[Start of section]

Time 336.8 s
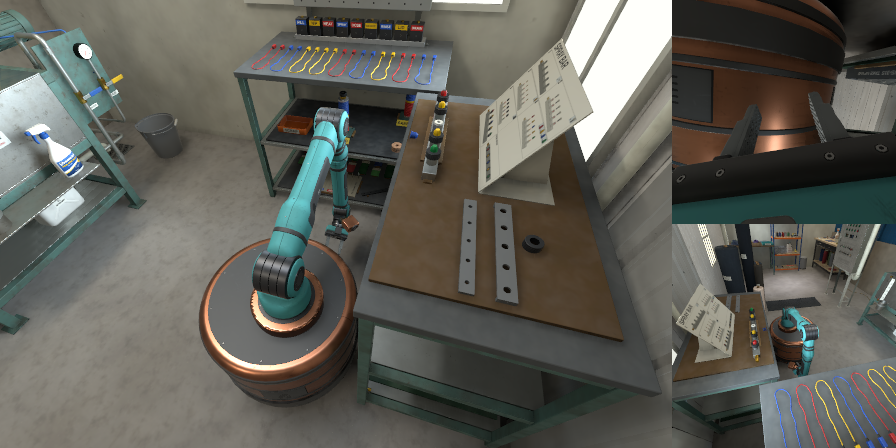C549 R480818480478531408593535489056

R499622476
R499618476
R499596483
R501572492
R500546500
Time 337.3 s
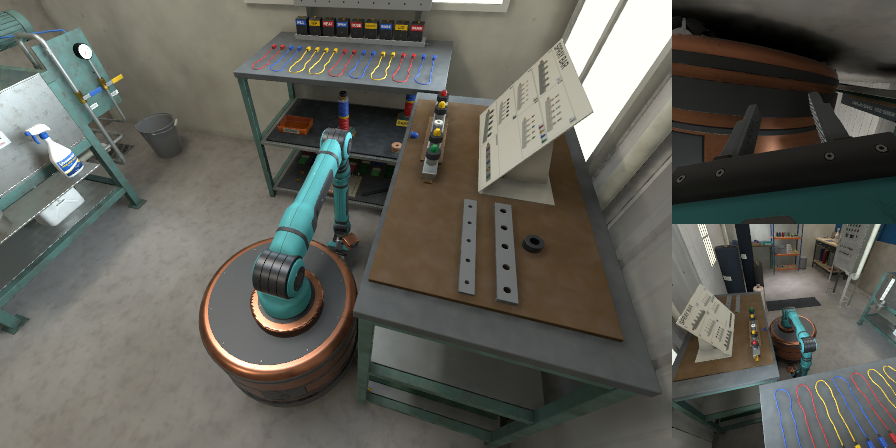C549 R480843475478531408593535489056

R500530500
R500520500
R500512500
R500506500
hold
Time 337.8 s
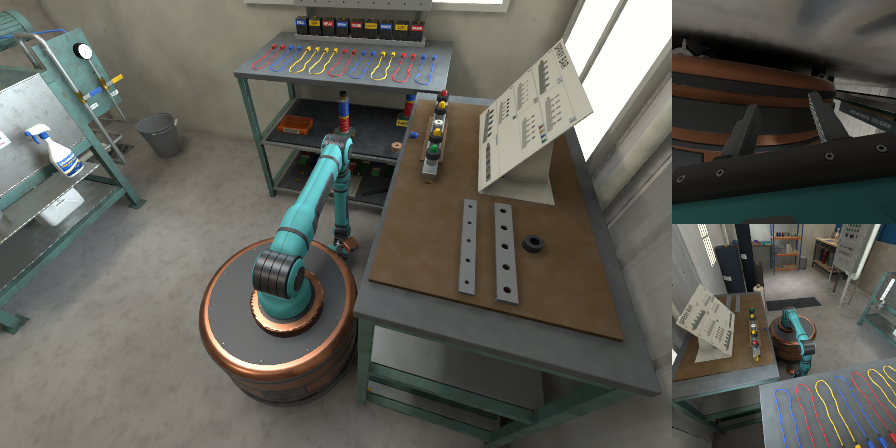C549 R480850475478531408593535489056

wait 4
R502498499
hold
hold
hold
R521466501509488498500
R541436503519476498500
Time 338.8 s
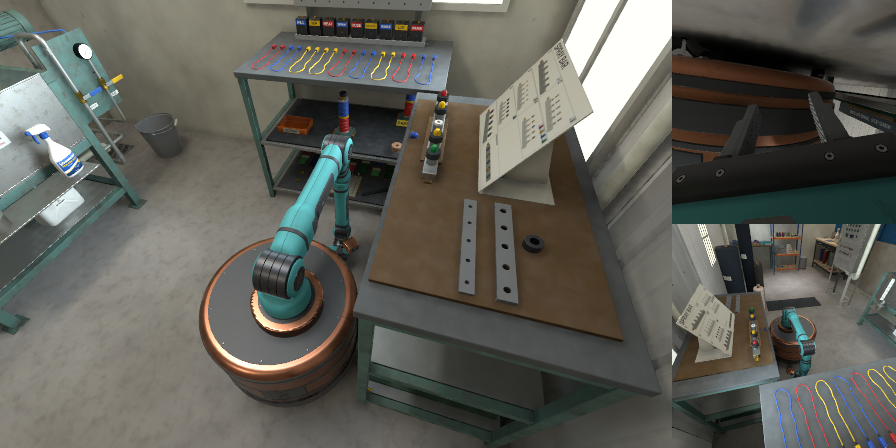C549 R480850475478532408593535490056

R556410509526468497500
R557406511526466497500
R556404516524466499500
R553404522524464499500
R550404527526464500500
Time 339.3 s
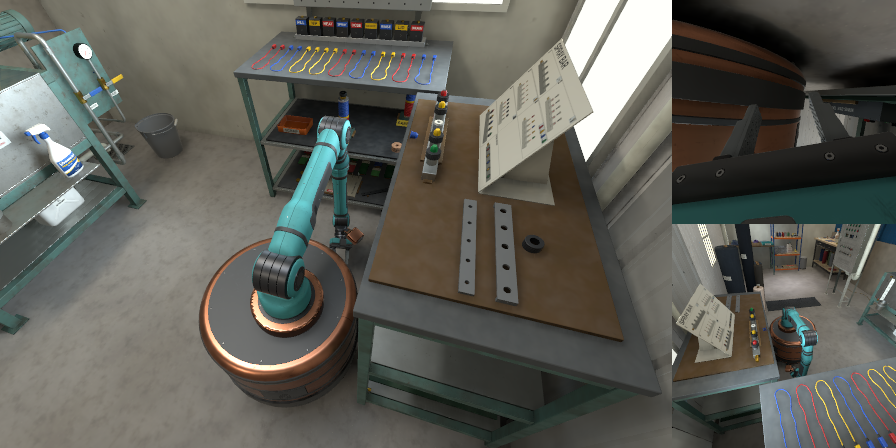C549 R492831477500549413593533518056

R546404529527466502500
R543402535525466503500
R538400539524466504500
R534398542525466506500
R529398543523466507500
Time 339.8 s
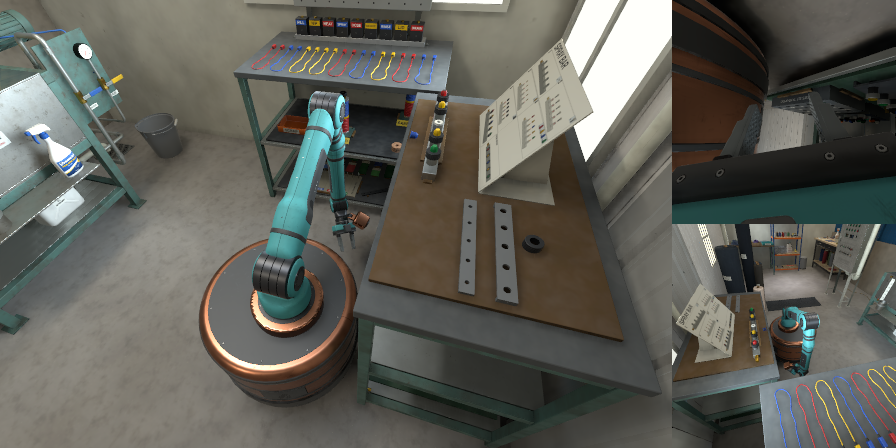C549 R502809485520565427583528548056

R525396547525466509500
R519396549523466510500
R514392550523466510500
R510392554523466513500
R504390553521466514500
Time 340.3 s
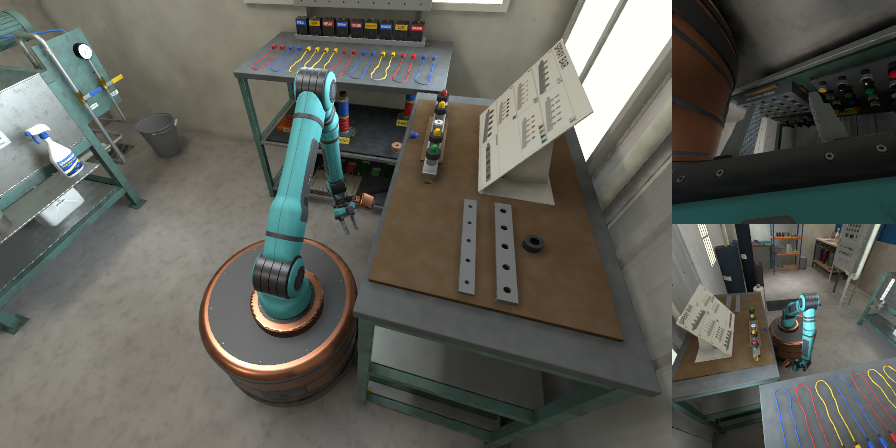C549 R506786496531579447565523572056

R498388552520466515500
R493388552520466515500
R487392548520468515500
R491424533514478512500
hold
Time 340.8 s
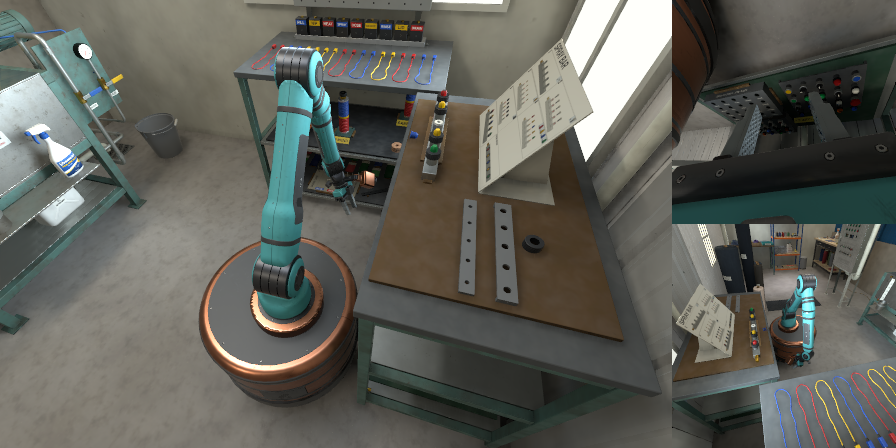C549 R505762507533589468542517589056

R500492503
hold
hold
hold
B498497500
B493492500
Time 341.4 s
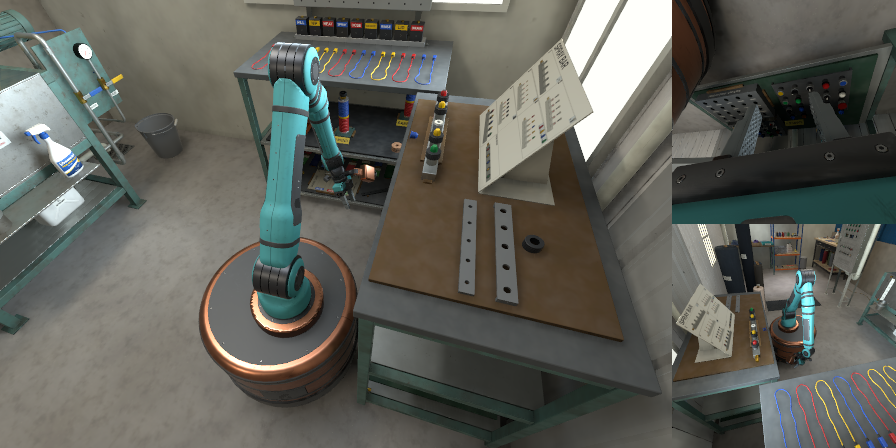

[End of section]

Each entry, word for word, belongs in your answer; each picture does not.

Time 336.8 s
C549 R480818480478531408593535489056

R499622476
R499618476
R499596483
R501572492
R500546500
Time 337.3 s
C549 R480843475478531408593535489056

R500530500
R500520500
R500512500
R500506500
hold
Time 337.8 s
C549 R480850475478531408593535489056

wait 4
R502498499
hold
hold
hold
R521466501509488498500
R541436503519476498500
Time 338.8 s
C549 R480850475478532408593535490056

R556410509526468497500
R557406511526466497500
R556404516524466499500
R553404522524464499500
R550404527526464500500
Time 339.3 s
C549 R492831477500549413593533518056

R546404529527466502500
R543402535525466503500
R538400539524466504500
R534398542525466506500
R529398543523466507500
Time 339.8 s
C549 R502809485520565427583528548056

R525396547525466509500
R519396549523466510500
R514392550523466510500
R510392554523466513500
R504390553521466514500
Time 340.3 s
C549 R506786496531579447565523572056

R498388552520466515500
R493388552520466515500
R487392548520468515500
R491424533514478512500
hold
Time 340.8 s
C549 R505762507533589468542517589056

R500492503
hold
hold
hold
B498497500
B493492500
Time 341.4 s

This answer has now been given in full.